В училище все для меня было внове и непривычно. В нем учились дети русских рабочих, великовозрастные мальчишки, знавшие, как и мои кудукские товарищи, с малолетства труд. Но на этом сходство и кончалось.

Это были шумливые, драчливые ребята. В классе они грохали крышками парт, стучали сапогами, дерзили учителям. В перемены они высыпали во двор и там носились до звонка. Сторож Игнатий, отставной солдат, долго звенел медным колокольчиком, помогая его бренчанию сиплым криком: «Звонок, огольцы! На урок! Оглохли, неслухи?! А ну, марш по классам! Я вас!..» Мальчишки отрывались от игр и с гиканьем, табуном, толкаясь, бежали в здание.

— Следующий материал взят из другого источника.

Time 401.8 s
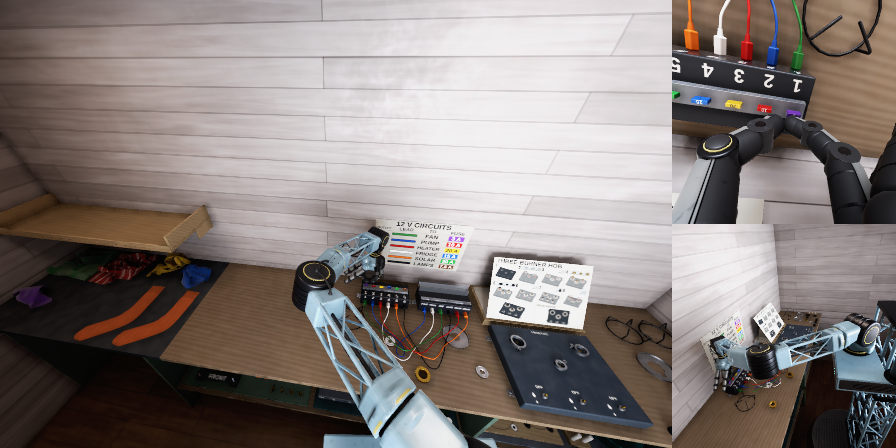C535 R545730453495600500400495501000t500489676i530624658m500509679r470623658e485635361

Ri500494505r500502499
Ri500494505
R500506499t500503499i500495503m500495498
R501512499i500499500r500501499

Игры их были странные и дикие, порой переходившие в жестокость. Особенно доставалось новичкам. Такая уж была традиция всех учебных заведений Российской империи — преследовать вновь поступающих. Новенького тянули за уши, что значило «показать Москву», припирали к стене так, что захватывало дух и трещали кости, — это называлось «жать масло». Мне еще мало досталось. Объяснялось это не какими-нибудь моими доблестями, а тем, что я был рослым, довольно ловким и в свои двенадцать лет выглядел четырнадцатилетним. Несмотря на это, посвящение в рыцари школьного товарищества до сих пор вспоминается мною с неприязнью. Подумайте, каково же было новичкам, поступающим в первый класс! Малолетство, слабосилие и даже болезнь не вызывали жалости, наоборот — желторотые щуплые птенцы надолго становились жертвами великовозрастных и сильных. Избавившись от преследования своих одноклассников, дружбы их я не приобрел. Теперь я объясняю это двумя причинами.

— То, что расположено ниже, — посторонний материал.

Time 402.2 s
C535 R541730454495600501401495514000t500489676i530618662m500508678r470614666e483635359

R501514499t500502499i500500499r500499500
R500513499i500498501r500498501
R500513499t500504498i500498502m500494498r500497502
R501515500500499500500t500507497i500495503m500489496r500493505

Переселясь в Коканд, я сохранил привычки, приобретенные в Кудуке. Дома носил узбекскую одежду, любил национальную пищу, говорил по-русски, как хорошо выученный узбек, и явно тяготел к дружбе с местным населением.

С другой стороны, я был сыном доктора, то есть, по тогдашним понятиям, — человека принадлежащего к враждебному классу, к людям, которые носят шляпы, ездят на извозчиках и дома держат прислугу. Чем я мог оправдаться? Отец разъезжал по больным на пролетке, а Марьюшка неустанно заботилась обо мне.

То, что отделяло меня от других учеников четырехклассного училища, имело глубокие корни. Теперь товарищество держится на общности интересов и цели. Любовь, дружба, симпатия и антипатия завязываются на личной почве. Не так было в трудные и пестрые годы моего отрочества.